By a processing module according to the phonetic order signal, an image capture of the correspondence phonetic order signal is produced Order；And

By an image acquisition module according to the image capture order, image capture is carried out.

2. the method for according to claim 1 image capture being triggered with speech sound signal, it is characterised in that further include:

3. the method for according to claim 1 image capture being triggered with speech sound signal, it is characterised in that further include:

Using a storage module, the phonetic order signal is stored.

4. the method for according to claim 1 image capture being triggered with speech sound signal, it is characterised in that further include:By nothing The mode of line transmission connects the voice transmitting-receiving module and the processing module, or by being electrically connected with the voice transmitting-receiving mould Block and the processing module.

5. the method for according to claim 1 image capture being triggered with speech sound signal, it is characterised in that further include：

The matching of the phonetic order signal is carried out by an application program, and produces the image capture order.
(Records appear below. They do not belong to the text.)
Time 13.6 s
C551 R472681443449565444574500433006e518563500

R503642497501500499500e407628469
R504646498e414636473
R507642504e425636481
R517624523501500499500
6. it is a kind of with speech sound signal trigger image capture system, it is characterised in that it is described with speech sound signal trigger image capture System include：

One voice transmitting-receiving module, receives a phonetic order signal；

One processing module, according to the phonetic order signal, produces the image capture life of the correspondence phonetic order signal Order；And

One image acquisition module, according to the image capture order, carries out image capture.

7. the system for according to claim 6 image capture being triggered with speech sound signal, it is characterised in that further include：Institute's predicate Sound transceiver module is a Bluetooth headset, a smart watch, an intelligent glasses or a wearable type row with voice transmitting-receiving function Dynamic device.

8. the system for according to claim 6 image capture being triggered with speech sound signal, it is characterised in that further include：One storage Module, stores the phonetic order signal.

9. the system for according to claim 6 image capture being triggered with speech sound signal, it is characterised in that further include：Institute's predicate Sound transceiver module is connected using the mode being wirelessly transferred with the processing module, or by being electrically connected with the processing module.

10. the system for according to claim 6 image capture being triggered with speech sound signal, it is characterised in that further include：One application Program carries out the matching of the phonetic order signal, and produces the image capture order.